Saturday, September 3, 2016

Does economic growth really lift the poor?

It has been a matter of intense debate since the 1950s to date that the economic growth and development also positively affects the poor population. As the socio economic inequality increases in the initial period of the development of the country, the economic growth does little in reducing poverty (Kuznets (1955). But economic growth is unequally distributed and effects of growth on poverty reduction will be less or more depending on whether the incomes of the poor grow by less or more than average (Deaton, 2003).

In fact, the economic growth plays vital role in reducing poverty at large scale, but economic growth is not a magic bullet to reduce poverty. Within the past decades in China, consistent economic growth has lifted more than 20 percent of the poor population out of poverty. Nearly 250 million poor people were out of poverty, but the income inequality during the same period of time has doubled. The income and wealth gap between urban and rural communities in China is highest in the world. Life expectancy of an urban Chinese person is 5 years more than his rural counterpart. In highly developed provinces, the literacy rate is significantly high but, there are many provinces including Tibet, where merely half of the populations are able to read and write (UNDP, 2005).

Even the success of reducing poverty in the East Asian countries, Japan, South Korea, Taiwan and Singapore is largely based on policies ranging from land reform, universal basic education, public housing and primary health care system. This is also true in most part of the world that the nature of the political economy is also responsible for creating more poor people and more inequality in the country.  When the inequality is high, the rich use their wealth to secure outcomes favorable to their interests, influencing everything from government spending in the area of higher education rather the primary education, using tariffs and protection mechanism in trade to maintain monopolies, private health service provisions and its concentration in the urban areas (Perkins, Radelet, Lindauer 20006).

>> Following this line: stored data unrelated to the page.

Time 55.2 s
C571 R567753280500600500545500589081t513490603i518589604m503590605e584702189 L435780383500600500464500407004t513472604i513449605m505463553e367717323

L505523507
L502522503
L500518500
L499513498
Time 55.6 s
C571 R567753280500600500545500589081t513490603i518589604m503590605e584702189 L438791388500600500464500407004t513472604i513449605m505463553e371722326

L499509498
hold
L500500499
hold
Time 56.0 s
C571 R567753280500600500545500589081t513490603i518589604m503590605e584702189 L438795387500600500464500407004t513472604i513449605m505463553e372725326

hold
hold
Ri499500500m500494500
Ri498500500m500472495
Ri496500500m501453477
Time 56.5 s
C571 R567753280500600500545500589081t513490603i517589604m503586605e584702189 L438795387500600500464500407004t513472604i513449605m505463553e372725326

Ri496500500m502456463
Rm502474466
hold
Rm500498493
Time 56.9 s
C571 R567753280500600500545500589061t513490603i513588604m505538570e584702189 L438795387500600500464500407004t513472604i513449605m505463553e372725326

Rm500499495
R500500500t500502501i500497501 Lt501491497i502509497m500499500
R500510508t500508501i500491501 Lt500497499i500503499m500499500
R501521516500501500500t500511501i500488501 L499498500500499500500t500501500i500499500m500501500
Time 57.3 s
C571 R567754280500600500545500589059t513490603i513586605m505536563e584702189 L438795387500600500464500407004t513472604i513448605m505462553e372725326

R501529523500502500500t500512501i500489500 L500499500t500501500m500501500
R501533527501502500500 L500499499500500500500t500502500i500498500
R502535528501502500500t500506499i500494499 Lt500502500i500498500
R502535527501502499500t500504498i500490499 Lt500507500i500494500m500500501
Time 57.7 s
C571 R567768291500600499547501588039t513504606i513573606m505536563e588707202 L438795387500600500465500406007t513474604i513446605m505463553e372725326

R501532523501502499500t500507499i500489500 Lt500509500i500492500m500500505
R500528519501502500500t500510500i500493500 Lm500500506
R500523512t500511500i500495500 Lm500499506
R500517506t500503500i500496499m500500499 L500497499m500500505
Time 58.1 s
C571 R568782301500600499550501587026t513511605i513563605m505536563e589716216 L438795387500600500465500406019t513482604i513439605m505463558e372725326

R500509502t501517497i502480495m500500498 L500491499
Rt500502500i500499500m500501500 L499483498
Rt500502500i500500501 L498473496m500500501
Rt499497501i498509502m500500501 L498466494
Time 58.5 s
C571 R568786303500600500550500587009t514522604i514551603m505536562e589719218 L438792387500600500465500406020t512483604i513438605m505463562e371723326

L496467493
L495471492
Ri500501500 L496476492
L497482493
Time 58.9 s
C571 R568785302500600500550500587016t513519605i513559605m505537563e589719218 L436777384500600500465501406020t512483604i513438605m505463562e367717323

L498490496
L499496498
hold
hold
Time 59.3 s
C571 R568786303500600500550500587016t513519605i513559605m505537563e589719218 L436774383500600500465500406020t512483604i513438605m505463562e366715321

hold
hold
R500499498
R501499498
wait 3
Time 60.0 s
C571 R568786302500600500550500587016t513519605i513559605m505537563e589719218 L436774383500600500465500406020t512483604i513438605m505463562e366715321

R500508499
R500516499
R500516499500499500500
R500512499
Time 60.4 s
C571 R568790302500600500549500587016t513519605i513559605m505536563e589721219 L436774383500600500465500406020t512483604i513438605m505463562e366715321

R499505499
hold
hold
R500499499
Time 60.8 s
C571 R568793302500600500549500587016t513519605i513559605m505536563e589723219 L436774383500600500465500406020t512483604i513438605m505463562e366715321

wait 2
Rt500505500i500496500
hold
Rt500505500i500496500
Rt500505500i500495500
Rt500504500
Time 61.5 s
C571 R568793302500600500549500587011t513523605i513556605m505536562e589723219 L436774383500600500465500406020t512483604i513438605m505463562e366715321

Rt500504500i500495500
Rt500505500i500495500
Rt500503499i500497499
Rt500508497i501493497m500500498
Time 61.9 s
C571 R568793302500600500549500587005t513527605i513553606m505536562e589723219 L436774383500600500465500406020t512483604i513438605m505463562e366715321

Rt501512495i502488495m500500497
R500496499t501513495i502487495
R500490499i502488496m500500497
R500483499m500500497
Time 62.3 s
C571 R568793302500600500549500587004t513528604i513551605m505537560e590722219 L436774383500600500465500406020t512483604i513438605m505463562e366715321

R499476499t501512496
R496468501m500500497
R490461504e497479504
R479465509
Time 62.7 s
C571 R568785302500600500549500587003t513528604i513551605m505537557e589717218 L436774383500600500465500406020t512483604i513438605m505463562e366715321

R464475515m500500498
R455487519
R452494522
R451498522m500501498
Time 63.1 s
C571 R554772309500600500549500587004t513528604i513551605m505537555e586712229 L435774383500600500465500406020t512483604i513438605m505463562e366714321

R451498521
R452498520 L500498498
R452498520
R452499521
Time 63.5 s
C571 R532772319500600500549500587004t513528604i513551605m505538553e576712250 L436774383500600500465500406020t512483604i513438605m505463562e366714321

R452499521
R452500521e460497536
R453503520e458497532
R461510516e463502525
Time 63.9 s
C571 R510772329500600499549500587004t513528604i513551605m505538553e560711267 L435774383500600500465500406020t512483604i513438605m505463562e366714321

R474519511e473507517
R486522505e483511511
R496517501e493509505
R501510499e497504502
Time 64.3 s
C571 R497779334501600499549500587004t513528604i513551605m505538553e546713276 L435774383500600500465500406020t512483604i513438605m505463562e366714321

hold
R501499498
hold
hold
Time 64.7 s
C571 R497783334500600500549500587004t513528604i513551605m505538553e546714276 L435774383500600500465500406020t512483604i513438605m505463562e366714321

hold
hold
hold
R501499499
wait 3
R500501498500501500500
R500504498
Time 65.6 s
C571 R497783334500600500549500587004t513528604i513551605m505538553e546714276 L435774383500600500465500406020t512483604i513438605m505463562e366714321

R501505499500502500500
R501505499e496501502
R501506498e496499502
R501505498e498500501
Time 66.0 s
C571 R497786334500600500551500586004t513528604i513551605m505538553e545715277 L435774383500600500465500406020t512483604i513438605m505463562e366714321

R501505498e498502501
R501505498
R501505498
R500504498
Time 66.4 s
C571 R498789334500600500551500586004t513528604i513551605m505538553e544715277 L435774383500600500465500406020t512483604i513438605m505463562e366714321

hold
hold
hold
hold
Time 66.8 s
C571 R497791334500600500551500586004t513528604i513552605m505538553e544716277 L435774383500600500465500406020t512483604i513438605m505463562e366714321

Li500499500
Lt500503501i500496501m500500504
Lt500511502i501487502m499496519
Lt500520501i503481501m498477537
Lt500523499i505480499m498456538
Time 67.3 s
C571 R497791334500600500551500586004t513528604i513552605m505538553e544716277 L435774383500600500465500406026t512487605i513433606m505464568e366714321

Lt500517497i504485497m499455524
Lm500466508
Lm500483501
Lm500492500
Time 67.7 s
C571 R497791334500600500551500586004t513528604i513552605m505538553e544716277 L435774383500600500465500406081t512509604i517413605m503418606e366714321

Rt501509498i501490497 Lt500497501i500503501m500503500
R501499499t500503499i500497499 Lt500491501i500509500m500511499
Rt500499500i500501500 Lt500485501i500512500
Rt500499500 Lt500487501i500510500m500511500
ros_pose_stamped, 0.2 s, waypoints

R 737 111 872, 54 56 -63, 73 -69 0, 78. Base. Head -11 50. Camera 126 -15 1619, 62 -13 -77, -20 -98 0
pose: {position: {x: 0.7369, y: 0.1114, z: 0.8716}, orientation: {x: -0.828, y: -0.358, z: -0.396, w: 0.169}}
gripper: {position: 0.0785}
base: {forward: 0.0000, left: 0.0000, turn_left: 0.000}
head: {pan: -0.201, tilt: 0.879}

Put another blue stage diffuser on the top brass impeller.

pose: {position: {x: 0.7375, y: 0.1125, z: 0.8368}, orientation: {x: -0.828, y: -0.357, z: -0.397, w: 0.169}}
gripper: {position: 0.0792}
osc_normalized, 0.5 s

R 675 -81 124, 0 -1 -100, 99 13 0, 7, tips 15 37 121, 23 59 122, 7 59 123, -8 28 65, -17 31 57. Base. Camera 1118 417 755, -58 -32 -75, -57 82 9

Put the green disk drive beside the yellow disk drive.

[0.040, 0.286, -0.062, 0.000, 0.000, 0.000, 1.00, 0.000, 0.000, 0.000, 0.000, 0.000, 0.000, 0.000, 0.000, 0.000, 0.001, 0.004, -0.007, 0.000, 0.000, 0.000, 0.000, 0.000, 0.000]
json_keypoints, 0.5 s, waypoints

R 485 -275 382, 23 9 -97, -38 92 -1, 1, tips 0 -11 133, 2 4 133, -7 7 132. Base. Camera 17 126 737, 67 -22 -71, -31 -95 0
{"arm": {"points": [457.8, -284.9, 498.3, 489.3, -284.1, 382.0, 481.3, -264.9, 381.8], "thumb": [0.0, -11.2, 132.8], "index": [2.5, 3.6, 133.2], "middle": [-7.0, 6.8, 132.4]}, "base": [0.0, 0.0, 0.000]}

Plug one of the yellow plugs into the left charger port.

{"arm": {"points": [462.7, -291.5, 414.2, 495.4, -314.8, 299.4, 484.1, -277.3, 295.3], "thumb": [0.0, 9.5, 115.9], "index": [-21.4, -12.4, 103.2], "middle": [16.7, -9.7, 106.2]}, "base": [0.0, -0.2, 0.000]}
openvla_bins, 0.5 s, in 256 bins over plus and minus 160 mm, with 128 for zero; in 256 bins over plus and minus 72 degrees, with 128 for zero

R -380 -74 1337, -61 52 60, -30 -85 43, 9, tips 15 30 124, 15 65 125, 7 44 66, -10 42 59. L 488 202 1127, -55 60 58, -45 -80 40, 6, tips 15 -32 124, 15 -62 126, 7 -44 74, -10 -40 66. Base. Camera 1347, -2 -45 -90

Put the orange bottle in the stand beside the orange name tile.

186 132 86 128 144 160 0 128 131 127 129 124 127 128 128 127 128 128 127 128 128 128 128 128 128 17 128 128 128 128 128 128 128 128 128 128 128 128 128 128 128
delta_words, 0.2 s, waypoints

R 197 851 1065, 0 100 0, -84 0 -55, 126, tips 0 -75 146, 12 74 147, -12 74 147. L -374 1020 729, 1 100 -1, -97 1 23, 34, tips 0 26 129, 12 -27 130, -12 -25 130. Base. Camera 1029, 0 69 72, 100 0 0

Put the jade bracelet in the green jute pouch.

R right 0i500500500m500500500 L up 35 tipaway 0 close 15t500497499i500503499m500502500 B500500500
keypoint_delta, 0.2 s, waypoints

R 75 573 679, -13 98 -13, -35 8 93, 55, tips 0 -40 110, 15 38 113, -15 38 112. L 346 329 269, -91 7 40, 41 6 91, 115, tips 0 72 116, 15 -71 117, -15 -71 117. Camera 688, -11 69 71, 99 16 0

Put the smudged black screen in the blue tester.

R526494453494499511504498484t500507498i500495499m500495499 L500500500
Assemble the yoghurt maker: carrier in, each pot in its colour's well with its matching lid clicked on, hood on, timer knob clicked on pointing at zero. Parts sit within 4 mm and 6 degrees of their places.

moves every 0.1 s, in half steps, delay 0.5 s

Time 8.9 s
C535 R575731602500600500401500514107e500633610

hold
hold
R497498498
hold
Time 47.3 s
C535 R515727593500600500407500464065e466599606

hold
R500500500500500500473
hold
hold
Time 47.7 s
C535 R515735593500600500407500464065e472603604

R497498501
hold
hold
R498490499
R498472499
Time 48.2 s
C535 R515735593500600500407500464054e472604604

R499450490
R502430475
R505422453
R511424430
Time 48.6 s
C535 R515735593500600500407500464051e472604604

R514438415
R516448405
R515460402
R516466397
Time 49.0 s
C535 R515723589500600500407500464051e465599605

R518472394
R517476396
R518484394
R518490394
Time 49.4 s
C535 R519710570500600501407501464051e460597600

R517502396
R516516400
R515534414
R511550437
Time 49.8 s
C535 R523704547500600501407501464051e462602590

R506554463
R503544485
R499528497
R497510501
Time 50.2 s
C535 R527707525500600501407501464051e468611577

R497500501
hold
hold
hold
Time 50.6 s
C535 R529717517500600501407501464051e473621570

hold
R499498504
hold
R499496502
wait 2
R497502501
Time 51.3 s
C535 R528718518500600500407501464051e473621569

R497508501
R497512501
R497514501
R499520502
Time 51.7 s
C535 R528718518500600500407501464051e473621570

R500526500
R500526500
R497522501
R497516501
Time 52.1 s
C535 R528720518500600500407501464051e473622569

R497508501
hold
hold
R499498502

Even global economic impact affects the poor population locally in a significant manner. The number of people living in extreme poverty in 2009 is expected to be 55 million to 90 million higher than originally anticipated before the global economic crisis (MDG, 2009). This shows that poverty is not static but a new set of group falls in the poverty while the effort of reducing poverty goes on. There are many studies (Krishna 2007) that show that there are significant numbers of people falling into poverty while at the same time people coming out from the poverty. The debate of falling and coming out has its own importance in recognizing effective measures to address the poverty. But, The poverty is relative term and this ‘can not be understood unless in relation to how others in society live( Haskins and Sawhill,2009).

The poverty travels from one generation to another generation with the same nature or may be in the worse form. The changes in the education and professional status in the poor families within a generation is still a distant dream. Having food, shelter and clothing that meet basic needs of poor people not just sufficient to move up in the social and economic ladder, the most important to provide and give their children a greater opportunities  (Uphoff, 2005). I did a study in my Master course during Duke University, interviewed 300 families in Rajasthan state in India, which clearly shows that there is no major change between the father and son professions. Here, the change in the profession has been evaluated on the basis of income and status. The good news is that the educational level of the son has been improved in comparison with the father education level.
  
This has also been studied in the United States , where ‘42 percent of American sons whose fathers had earning in the lowest quintile remained stuck at the bottom, and slightly smaller fraction of American sons rise from the very bottom to very high’ (Haskins and Sawhill,2009). In this kind of socio economic situation in major part of the world give new insight to understand the complexity of poverty and its impact over the health.